Emptying the notebook on Box story


Posted September 1, 2011 by Travis Haney Comment on this article Leave a comment

 

CAMPUS CORNER — You’ll come to learn about me that, no matter how long or detailed a story is, there’s always stuff left in the notebook. The case is no different with the story about Austin Box and his family in Friday’s editions of The Oklahoman and on NewsOK.com.

First off, they’re unbelievable people. They’ve been through so, so much. I’ve covered some people dealing with tragedy, but their circumstances are quite unique. It’s a public thing. He died as a result of drug usage, in part related to his football career and injuries. His mom is a high school guidance counselor. His dad is a former college football player who is now an attorney. They’re an incredibly close, loving family. Everything that could is adding up to bring about more sting for the Boxes.

And, yet, they’re so nice and welcoming and warm and hopeful. They fight through every minute, to some extent. But there’s hope evident and prevalent in their Enid home. And I thank them for having me.

What else I noted but couldn’t get in the story …

** There was a picture on the table of Austin and his dad, Craig, from the Cards-Phillies series in May. The family is big on the Cards, thanks to Craig’s mom.  The photo was stamped May 16, 2011. After four days together in St. Louis, Austin and Craig returned home to Enid on May 18. Austin was dead less than 24 hours later. That gave me chills, to see that photo. You just don’t know, do you?

** Whitney, the middle child and Austin’s older sister by four years, was one of Austin’s best friends. She said they often communicated solely in movie quotes, their own language. She’s tried to do that with some of Austin’s teammates, but the jokes have fallen flat. “Sometimes I think, ‘Austin would have gotten that.’”
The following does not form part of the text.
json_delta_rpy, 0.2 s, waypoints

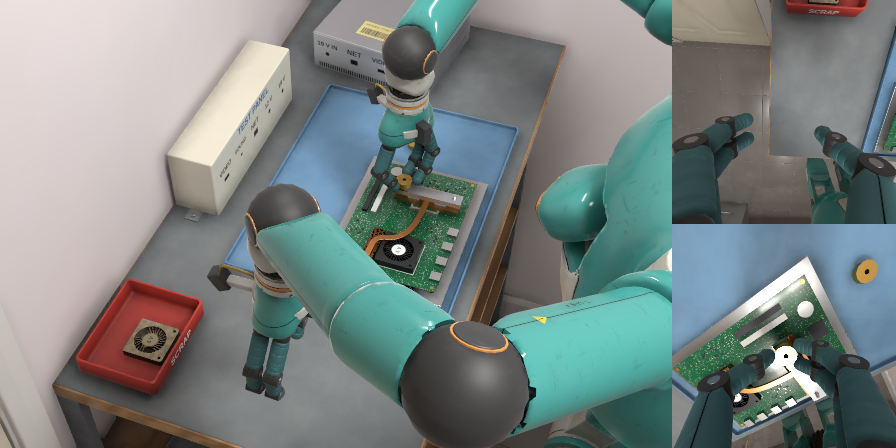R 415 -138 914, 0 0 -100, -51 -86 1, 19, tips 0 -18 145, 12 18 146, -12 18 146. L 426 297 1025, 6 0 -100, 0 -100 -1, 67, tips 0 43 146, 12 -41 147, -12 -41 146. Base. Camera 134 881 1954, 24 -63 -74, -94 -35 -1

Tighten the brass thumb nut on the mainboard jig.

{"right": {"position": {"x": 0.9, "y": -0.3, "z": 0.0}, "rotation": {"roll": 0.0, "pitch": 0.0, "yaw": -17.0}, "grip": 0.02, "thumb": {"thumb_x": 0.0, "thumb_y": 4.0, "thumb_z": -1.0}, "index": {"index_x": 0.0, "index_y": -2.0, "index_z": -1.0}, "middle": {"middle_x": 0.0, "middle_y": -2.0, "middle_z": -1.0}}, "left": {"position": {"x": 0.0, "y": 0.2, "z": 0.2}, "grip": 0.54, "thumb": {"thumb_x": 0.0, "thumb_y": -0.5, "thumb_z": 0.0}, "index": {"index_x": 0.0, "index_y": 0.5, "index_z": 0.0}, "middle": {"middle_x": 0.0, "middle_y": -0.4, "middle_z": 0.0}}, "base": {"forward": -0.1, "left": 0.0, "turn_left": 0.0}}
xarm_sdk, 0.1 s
** I was moved when Austin’s mom, Gail, talked about the “club” that the Boxes are now in, despite the fact they didn’t want to join. The family has been contacted by other families who have lost children, sons. Some have offered gifts, such as figurines or necklaces. (Gail was wearing a teardrop necklace as a reminder, she said, that there are no tears in Heaven.)
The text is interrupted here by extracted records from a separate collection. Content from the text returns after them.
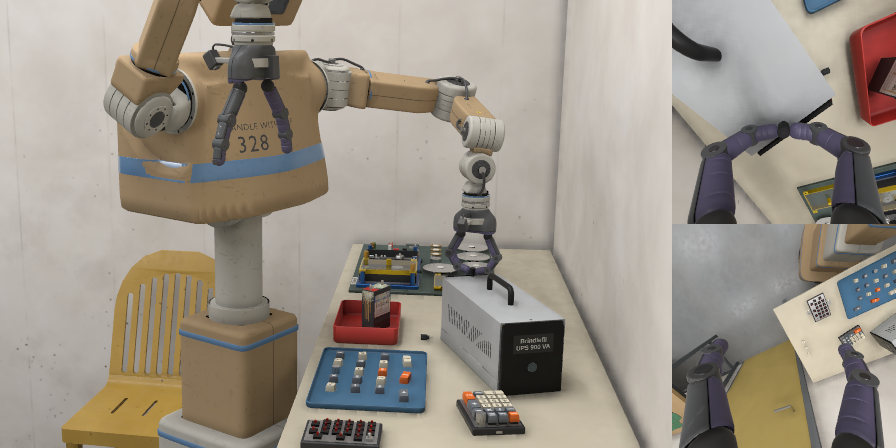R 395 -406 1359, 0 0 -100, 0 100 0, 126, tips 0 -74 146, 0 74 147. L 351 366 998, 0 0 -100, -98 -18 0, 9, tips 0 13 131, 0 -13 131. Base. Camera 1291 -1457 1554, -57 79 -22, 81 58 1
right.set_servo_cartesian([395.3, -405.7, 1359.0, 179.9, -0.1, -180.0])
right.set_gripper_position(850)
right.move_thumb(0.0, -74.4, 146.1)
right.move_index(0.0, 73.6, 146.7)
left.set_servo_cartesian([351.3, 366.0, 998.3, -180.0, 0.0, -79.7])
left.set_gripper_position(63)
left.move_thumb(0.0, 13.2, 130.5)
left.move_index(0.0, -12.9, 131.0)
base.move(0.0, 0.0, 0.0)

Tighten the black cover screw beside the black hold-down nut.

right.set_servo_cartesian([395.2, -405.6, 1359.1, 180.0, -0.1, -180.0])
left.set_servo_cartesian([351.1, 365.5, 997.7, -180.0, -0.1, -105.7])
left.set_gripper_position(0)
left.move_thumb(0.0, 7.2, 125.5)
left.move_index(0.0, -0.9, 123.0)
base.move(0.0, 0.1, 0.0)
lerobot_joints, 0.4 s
Those families know one another in ways that no one can understand. They need one another in these times of adversity. “It’s a very unique club. The people understand each other. (She starts whispering) But we don’t want any new members.”

** I was particularly intrigued by the mannerisms of the family members on my two-hour visit to Enid. Gail immediately showed me the letters. I could tell she had coached herself on what she wanted to say, so she could sort of get it out and then move aside, so as to control her emotions. (She still interjected throughout, which I welcomed and wanted. I didn’t want her voice shut out. I appreciated her emotions. It’s only natural.)

Craig was initially reluctant to let his guard down. He had the same tough look in the face as his son did. But he eventually warmed up to show me a lot of the letters and books and gifts – and provide a lot of the material you saw.

Whitney, you could tell, had a bit better peace outwardly than her parents about what has happened. As Gail said, parents simply are not wired to comprehend the death of a child. So, it’s a little bit different dynamic for a daughter, not to say that it’s easier or anything. I appreciated that she still keeps in touch with Austin’s former teammates, particularly the defensive players and especially the linebackers. It’s like whenever those guys think of something they’d like to tell Austin, they tell Whitney. I think that’s great, for everyone.